Initialization between (-2, 2) failed after 100 attempts in Bass model fitting

Hi, I am really new to Stan and trying to fit Bass Model with hierarchical structure.
I succeeded in estimating all the coefficients in the model by MH algorithm using R before. However, I have some trouble now.
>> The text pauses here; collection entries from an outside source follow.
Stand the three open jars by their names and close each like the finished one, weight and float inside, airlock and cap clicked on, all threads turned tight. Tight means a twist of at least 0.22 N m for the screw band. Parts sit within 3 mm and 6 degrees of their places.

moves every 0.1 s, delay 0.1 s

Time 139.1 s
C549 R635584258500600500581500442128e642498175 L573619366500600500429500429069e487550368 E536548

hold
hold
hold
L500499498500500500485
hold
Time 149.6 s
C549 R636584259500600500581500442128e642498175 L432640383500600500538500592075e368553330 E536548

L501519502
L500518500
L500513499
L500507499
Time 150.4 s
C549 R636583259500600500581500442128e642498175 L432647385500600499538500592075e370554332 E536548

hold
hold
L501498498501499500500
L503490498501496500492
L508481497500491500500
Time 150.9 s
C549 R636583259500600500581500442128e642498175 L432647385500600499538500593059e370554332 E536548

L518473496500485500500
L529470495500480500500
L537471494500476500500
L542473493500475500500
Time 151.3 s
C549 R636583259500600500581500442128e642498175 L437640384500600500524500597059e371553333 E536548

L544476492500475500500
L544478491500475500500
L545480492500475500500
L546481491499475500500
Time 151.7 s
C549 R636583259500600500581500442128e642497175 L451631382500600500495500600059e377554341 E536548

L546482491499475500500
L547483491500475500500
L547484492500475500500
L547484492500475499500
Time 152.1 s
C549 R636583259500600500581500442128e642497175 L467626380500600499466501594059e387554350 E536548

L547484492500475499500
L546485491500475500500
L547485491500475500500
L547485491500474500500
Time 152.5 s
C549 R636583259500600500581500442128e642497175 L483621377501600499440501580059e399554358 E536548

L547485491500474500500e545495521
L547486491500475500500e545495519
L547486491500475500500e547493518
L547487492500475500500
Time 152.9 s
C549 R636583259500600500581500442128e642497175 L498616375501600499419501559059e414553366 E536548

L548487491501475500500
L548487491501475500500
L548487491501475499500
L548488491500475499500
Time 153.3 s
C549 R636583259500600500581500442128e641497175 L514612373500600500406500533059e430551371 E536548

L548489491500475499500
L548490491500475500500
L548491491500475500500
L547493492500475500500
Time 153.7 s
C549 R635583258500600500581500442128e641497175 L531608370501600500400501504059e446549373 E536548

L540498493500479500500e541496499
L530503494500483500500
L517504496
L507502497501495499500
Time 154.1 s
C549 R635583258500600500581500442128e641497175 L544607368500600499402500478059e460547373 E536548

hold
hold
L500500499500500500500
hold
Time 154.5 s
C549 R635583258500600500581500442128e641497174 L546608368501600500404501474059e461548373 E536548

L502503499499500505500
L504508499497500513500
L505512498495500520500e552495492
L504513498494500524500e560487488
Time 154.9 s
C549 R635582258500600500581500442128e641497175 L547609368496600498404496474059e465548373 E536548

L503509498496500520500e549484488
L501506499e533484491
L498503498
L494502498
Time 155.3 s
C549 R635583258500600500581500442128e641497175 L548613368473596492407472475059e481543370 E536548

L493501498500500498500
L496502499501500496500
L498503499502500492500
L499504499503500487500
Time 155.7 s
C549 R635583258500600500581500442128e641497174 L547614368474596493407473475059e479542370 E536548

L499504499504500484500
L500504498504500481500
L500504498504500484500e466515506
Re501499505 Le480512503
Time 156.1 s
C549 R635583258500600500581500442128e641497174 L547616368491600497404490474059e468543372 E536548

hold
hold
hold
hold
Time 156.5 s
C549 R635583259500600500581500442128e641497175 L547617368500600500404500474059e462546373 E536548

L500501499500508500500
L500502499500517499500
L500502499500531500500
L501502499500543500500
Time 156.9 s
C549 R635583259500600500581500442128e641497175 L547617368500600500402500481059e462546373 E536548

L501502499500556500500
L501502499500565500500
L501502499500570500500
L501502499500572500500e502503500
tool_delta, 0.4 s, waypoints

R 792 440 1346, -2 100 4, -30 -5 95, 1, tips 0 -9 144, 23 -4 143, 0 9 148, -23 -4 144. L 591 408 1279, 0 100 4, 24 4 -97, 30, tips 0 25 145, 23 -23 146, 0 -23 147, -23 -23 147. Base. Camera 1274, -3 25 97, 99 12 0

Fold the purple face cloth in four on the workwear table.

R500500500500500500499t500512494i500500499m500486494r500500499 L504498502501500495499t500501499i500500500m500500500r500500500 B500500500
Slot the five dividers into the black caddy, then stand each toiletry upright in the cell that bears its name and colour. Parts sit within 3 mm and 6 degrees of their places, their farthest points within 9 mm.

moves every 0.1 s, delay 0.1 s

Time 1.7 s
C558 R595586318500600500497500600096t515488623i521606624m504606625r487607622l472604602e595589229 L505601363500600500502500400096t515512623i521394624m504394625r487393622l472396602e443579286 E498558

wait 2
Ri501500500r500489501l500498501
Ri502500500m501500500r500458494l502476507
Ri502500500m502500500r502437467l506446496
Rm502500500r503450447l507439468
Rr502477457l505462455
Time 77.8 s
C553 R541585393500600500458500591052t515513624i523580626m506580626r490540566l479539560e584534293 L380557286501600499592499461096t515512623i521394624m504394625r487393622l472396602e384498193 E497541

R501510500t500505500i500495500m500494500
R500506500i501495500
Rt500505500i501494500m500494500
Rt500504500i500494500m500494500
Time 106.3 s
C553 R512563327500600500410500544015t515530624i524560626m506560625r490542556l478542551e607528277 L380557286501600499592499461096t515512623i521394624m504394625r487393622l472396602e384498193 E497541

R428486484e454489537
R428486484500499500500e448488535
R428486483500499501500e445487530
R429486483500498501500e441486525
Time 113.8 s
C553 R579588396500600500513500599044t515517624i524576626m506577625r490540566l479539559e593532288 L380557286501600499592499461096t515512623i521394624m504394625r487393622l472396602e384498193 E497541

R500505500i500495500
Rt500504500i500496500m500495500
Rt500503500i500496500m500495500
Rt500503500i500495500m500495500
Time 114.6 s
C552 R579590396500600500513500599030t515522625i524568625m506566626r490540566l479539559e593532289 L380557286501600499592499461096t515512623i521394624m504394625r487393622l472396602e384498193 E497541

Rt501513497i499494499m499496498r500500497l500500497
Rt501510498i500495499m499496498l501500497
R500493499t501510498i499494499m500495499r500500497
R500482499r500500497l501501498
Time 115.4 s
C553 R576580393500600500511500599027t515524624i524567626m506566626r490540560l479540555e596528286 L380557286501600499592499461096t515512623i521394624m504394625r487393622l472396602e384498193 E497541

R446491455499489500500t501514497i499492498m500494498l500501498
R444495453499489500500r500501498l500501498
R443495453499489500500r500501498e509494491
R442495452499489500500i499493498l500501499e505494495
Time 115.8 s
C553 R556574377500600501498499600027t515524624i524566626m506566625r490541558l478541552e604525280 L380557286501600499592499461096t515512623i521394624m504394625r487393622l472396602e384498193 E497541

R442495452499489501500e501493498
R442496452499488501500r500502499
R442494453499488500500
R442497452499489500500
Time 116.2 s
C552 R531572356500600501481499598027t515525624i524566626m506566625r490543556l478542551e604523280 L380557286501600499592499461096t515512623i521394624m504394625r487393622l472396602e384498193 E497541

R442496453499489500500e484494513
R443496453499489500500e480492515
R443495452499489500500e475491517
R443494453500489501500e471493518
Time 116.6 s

In inference, I faced error codes like

Chain 1: Rejecting initial value:
Chain 1: Gradient evaluated at the initial value is not finite.
Chain 1: Stan can’t start sampling from this initial value.
Chain 1:
Chain 1: Initialization between (-2, 2) failed after 100 attempts.
Chain 1: Try specifying initial values, reducing ranges of constrained values, or reparameterizing the model.
[1] “Error in sampler$call_sampler(args_list[[i]]) : Initialization failed.”
[1] “error occurred during calling the sampler; sampling not done”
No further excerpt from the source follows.